È lo stesso Basile a introdurci al suo dodicesimo album: «Saracena è canzone d’esilio e spartenza. Canzone di separazione dall’infanzia, dai luoghi, dalla lingua. Canzone di pietre e nomi nascosti, terra calpestata dalle armate degli invasori, case abbandonate, rabbia che esplode il cuore e la carne. Una lunga canzone scritta e registrata di getto nell’arco di due settimane masticando le parole del poeta palestinese Mahmoud Darwish, quelle degli arabi di Sicilia condannati alla nostalgia come Abd al-Jabbar Ibn Hamdis, i versi di Santo Calì, le strofe popolari dell’abbandono di un’isola saracena negli intervalli delle melodie dei suoi Cantaturi. Questi semi pestati insieme nel mortaio della Nakba per raccontare il dolore degli ulivi di Palestina».

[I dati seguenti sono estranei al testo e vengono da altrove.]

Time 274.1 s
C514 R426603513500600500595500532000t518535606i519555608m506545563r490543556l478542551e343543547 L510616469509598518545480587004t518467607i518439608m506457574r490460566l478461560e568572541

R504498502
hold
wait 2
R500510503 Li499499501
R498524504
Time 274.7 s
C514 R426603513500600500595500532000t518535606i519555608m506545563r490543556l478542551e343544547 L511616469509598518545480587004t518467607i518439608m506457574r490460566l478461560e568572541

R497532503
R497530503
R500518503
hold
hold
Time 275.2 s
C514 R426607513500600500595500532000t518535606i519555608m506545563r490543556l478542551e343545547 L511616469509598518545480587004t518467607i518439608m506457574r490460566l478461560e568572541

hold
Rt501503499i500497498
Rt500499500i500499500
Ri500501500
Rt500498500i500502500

“Saracena” è stato composto e inciso nel corso di appena due settimane, innescato da grande urgenza espressiva. Un microcosmo di epica politica in un mondo dove è ormai sconsigliato prendere posizione. Quasi un instant concept album, dove il filo conduttore, quello del tema dell’esodo, è stato dipanato assecondando l’istinto e abbracciando il divertimento del suonare, finanche dell’improvvisare. Continuando a privilegiare il punto di vista dei perdenti e degli esclusi, il musicista siciliano commenta: «In un momento in cui agli artisti si chiede solo di intrattenere le persone senza sollevare questioni scomode o prendere parola sulle ambiguità delle società democratiche, ho sentito il bisogno di affrontare una tragedia che per i più è notizia fruita distrattamente; di provare a capire quanto di universale c’è nel dramma palestinese, e nel farlo mi sono subito reso conto che dovevo agire in velocità, senza rimuginare razionalmente la questione, lavorare nell’urgenza poetica e politica».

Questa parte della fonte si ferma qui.